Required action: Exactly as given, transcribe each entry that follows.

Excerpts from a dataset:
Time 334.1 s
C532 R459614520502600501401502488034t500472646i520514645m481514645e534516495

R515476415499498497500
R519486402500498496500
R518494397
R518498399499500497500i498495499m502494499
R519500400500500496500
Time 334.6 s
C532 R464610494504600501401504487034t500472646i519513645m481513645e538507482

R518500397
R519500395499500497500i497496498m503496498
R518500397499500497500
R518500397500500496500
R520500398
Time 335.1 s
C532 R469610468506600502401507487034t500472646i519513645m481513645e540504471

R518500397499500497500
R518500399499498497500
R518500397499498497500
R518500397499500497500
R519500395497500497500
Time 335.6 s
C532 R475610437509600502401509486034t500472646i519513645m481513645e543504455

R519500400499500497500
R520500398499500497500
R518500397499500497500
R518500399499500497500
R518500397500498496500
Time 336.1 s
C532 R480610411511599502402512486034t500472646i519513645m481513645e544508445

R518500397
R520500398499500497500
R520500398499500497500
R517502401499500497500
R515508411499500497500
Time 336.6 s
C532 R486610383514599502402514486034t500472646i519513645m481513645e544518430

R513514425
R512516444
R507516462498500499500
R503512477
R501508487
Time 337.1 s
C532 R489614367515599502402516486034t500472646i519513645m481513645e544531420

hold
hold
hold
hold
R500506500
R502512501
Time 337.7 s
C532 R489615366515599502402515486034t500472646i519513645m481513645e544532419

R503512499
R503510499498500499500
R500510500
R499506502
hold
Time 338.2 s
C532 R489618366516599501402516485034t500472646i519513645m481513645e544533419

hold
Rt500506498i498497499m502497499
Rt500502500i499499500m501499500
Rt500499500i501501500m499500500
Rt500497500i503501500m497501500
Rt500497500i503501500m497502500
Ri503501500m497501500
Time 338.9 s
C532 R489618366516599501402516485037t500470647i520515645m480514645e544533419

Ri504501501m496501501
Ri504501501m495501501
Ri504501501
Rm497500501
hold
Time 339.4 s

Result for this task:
Time 334.1 s
C532 R459614520502600501401502488034t500472646i520514645m481514645e534516495

R515476415499498497500
R519486402500498496500
R518494397
R518498399499500497500i498495499m502494499
R519500400500500496500
Time 334.6 s
C532 R464610494504600501401504487034t500472646i519513645m481513645e538507482

R518500397
R519500395499500497500i497496498m503496498
R518500397499500497500
R518500397500500496500
R520500398
Time 335.1 s
C532 R469610468506600502401507487034t500472646i519513645m481513645e540504471

R518500397499500497500
R518500399499498497500
R518500397499498497500
R518500397499500497500
R519500395497500497500
Time 335.6 s
C532 R475610437509600502401509486034t500472646i519513645m481513645e543504455

R519500400499500497500
R520500398499500497500
R518500397499500497500
R518500399499500497500
R518500397500498496500
Time 336.1 s
C532 R480610411511599502402512486034t500472646i519513645m481513645e544508445

R518500397
R520500398499500497500
R520500398499500497500
R517502401499500497500
R515508411499500497500
Time 336.6 s
C532 R486610383514599502402514486034t500472646i519513645m481513645e544518430

R513514425
R512516444
R507516462498500499500
R503512477
R501508487
Time 337.1 s
C532 R489614367515599502402516486034t500472646i519513645m481513645e544531420

hold
hold
hold
hold
R500506500
R502512501
Time 337.7 s
C532 R489615366515599502402515486034t500472646i519513645m481513645e544532419

R503512499
R503510499498500499500
R500510500
R499506502
hold
Time 338.2 s
C532 R489618366516599501402516485034t500472646i519513645m481513645e544533419

hold
Rt500506498i498497499m502497499
Rt500502500i499499500m501499500
Rt500499500i501501500m499500500
Rt500497500i503501500m497501500
Rt500497500i503501500m497502500
Ri503501500m497501500
Time 338.9 s
C532 R489618366516599501402516485037t500470647i520515645m480514645e544533419

Ri504501501m496501501
Ri504501501m495501501
Ri504501501
Rm497500501
hold
Time 339.4 s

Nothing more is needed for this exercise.